= Claudine Michel =

Claudine Michel is the editor of the Journal of Haitian Studies and a professor emerita of Black studies at the University of California, Santa Barbara. Michel is the Director of the UCSB Center for Black Studies Research.

In 2004, Michel co-edited the Black Studies Reader, an early volume highlighting a broad range of significant Black Studies Scholars such as Robin D.G. Kelly, Katie Geneva Cannon, Angela Davis, Jacquelyn Grant, Elsa Barkley Brown, Stuart Hall, and Richard Brent Turner. This volume shows how Black Studies Departments emerged out of civil rights struggles in the early 1960s. The University of California Santa Barbara, where Michel was faculty, has one of the earliest Black Studies Programs, established in 1969.

Michel is a Haitian native and practitioner of Haitian Vodou who co-edited the first emic (insider) volume on Vodou, "Haitian Vodou: Spirit, Myth and Reality," with Patrick Belgarde-Smith. Mary Ann Clark at Yavapai College, in a review in Nova Religio, called this volume, "another extraordinary contribution by the editors and publisher."
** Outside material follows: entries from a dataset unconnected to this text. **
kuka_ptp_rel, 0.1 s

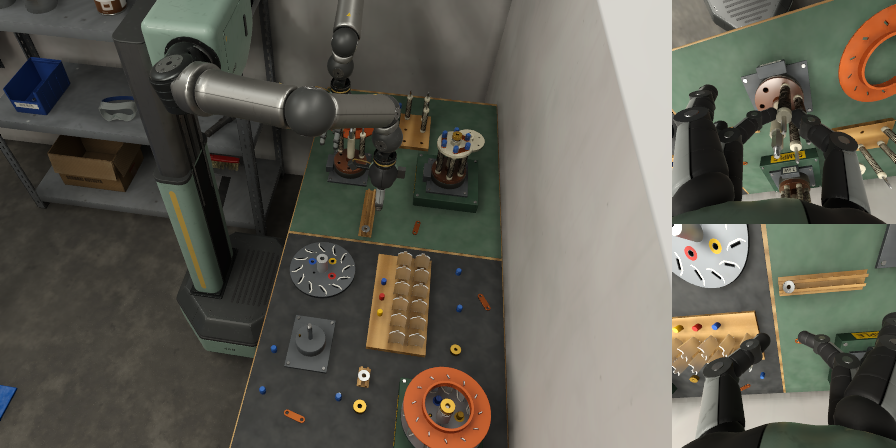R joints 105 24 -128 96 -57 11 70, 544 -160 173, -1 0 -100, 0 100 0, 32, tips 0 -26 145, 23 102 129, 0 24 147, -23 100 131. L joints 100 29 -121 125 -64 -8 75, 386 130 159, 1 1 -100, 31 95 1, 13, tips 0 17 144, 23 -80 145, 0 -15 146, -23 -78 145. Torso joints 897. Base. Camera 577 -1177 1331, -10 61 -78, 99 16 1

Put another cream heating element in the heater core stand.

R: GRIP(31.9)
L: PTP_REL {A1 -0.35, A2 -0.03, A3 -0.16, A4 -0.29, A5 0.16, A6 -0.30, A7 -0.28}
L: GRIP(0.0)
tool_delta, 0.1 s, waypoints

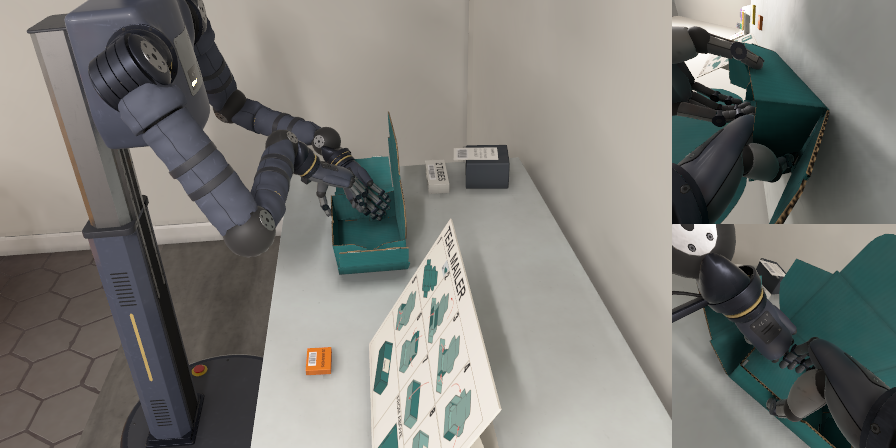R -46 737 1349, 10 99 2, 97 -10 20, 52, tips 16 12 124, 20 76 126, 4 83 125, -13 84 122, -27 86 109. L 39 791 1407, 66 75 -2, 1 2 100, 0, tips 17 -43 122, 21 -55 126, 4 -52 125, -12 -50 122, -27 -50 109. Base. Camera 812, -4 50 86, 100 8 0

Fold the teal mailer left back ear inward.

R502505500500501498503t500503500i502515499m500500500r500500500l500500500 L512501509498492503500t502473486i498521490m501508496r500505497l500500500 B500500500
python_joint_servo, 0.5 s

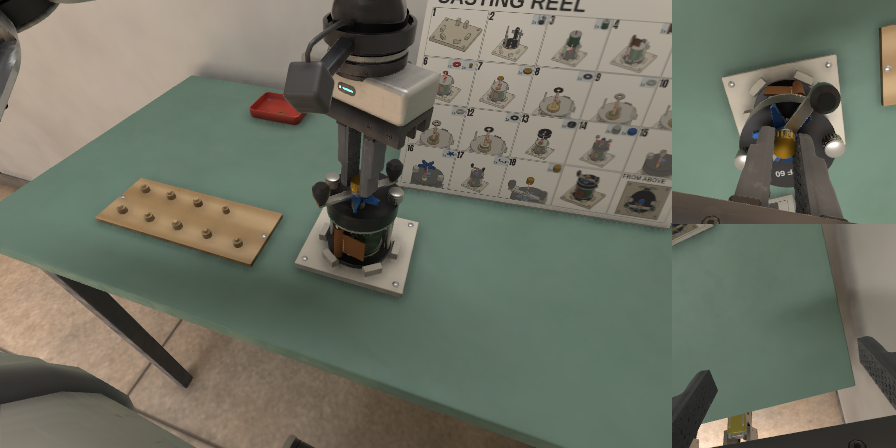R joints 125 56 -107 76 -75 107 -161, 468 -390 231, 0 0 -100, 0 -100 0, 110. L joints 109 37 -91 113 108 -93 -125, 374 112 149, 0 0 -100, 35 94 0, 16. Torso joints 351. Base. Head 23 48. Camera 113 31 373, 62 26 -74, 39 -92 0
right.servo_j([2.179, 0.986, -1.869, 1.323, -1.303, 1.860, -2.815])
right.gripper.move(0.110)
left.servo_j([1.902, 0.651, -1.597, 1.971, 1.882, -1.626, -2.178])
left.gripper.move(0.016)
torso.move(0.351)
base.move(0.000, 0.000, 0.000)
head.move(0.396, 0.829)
== 2010 Haiti earthquake ==
Michel believes that aid after the 2010 Haiti earthquake is too top-to-bottom, resulting in Haiti "losing [its] soul".

== Works ==
- Etude Comparative des Théories du Développement de l'Enfant (DeBoeck/Université, Bruxelles/Paris, 1994). Co-author.
- Aspects Moraux et Educatifs du Vodou Haitien (Le Natal, Port-au-Prince, Haiti, 1995)
- Haitian Vodou: Spirit, Myth, and Reality (Indiana University Press, 2006). Co-author.
- Vodou in Haitian Life and Culture: Invisible Powers" (2006). Written by Patrick Bellegarde-Smith, edited by Michel.
- Offerings: Continuity and Transformation in Haitian Vodou (Oxford Press)

== Awards and honors ==
Michel received the Haitian Studies Association Service Award in 2008, particularly for her work as editor of the Journal of Haitian Studies.

In 2017 Michel was named Executive Director of the Haitian Studies Association

Upon retirement for UCSB, Michel was named an Emeritus Professor, and The Claudine Michel Fund at UC Santa Barbara was created in her honor, and awards "diverse faculty, staff and/or students".

==Sources==
- "A Conversation with Claudine Michel". Center for Culture, Society, and Religion. Retrieved 2022-11-01.